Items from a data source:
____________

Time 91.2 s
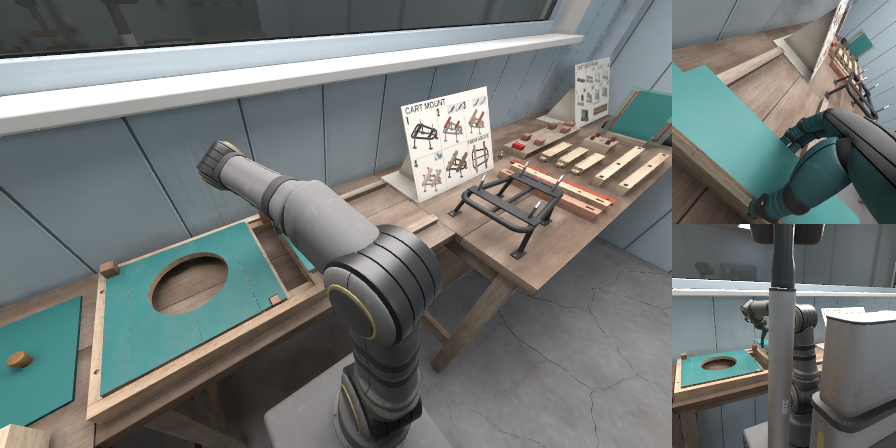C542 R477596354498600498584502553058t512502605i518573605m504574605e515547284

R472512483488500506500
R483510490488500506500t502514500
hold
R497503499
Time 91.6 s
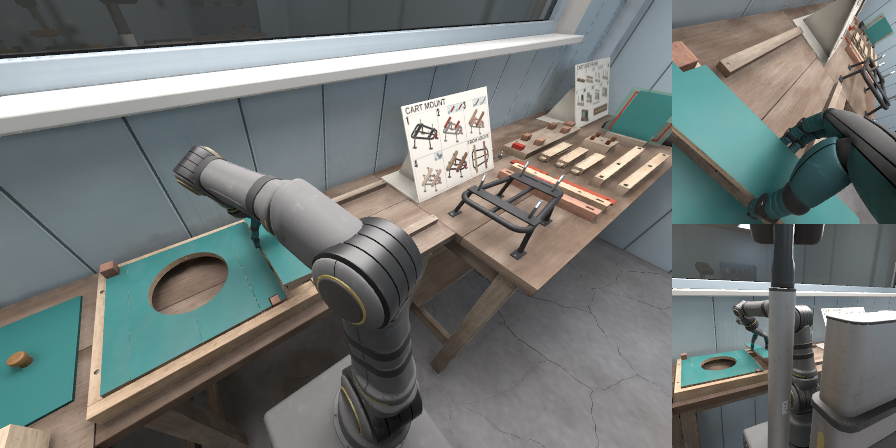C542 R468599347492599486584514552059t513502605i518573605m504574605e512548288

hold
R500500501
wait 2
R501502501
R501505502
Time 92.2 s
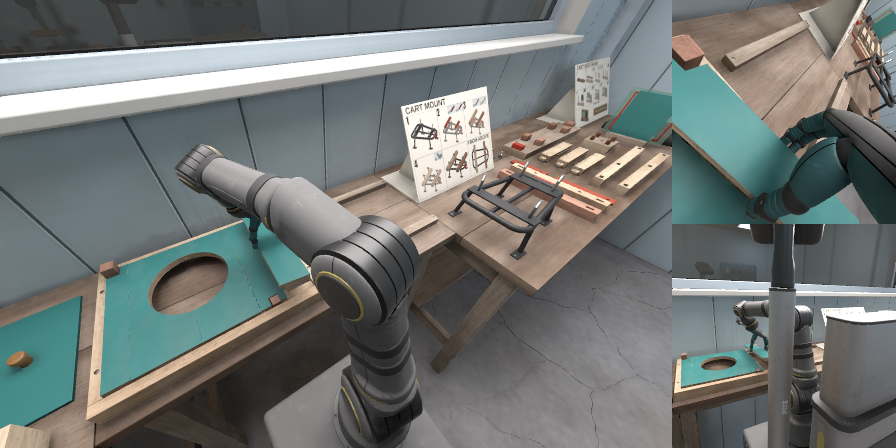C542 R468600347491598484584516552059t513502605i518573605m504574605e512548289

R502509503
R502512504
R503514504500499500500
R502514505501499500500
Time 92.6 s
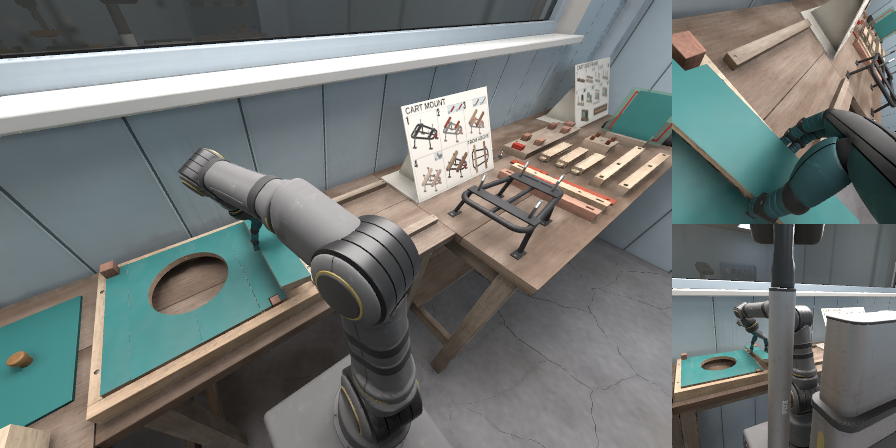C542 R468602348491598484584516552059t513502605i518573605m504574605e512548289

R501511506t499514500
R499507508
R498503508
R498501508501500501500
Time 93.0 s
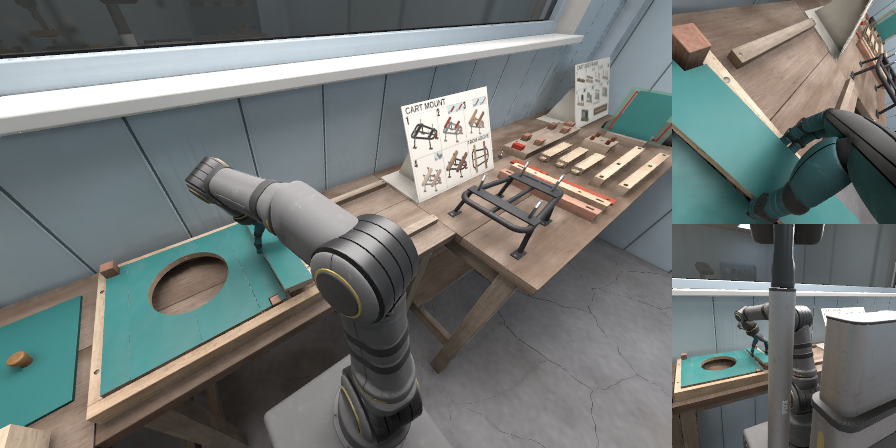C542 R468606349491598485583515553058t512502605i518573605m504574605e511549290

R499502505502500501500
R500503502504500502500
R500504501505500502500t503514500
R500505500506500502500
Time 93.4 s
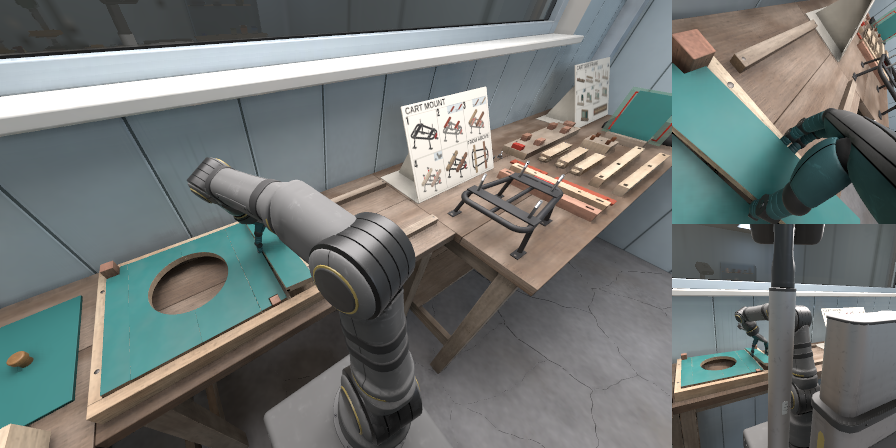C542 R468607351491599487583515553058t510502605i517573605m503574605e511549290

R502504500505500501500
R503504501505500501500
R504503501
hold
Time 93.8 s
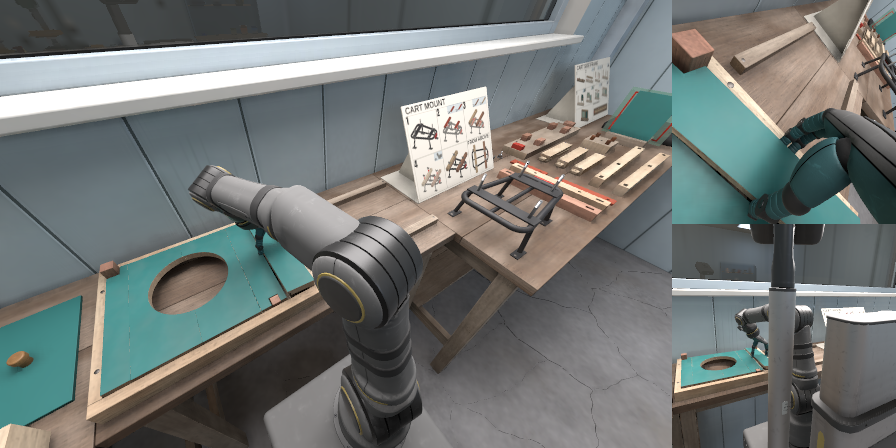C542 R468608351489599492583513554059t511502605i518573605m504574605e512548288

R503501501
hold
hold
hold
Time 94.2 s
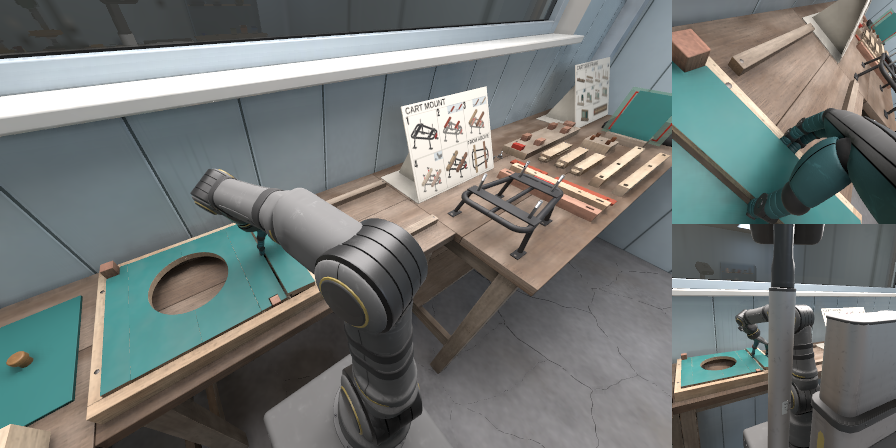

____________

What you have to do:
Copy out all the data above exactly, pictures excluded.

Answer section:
Time 91.2 s
C542 R477596354498600498584502553058t512502605i518573605m504574605e515547284

R472512483488500506500
R483510490488500506500t502514500
hold
R497503499
Time 91.6 s
C542 R468599347492599486584514552059t513502605i518573605m504574605e512548288

hold
R500500501
wait 2
R501502501
R501505502
Time 92.2 s
C542 R468600347491598484584516552059t513502605i518573605m504574605e512548289

R502509503
R502512504
R503514504500499500500
R502514505501499500500
Time 92.6 s
C542 R468602348491598484584516552059t513502605i518573605m504574605e512548289

R501511506t499514500
R499507508
R498503508
R498501508501500501500
Time 93.0 s
C542 R468606349491598485583515553058t512502605i518573605m504574605e511549290

R499502505502500501500
R500503502504500502500
R500504501505500502500t503514500
R500505500506500502500
Time 93.4 s
C542 R468607351491599487583515553058t510502605i517573605m503574605e511549290

R502504500505500501500
R503504501505500501500
R504503501
hold
Time 93.8 s
C542 R468608351489599492583513554059t511502605i518573605m504574605e512548288

R503501501
hold
hold
hold
Time 94.2 s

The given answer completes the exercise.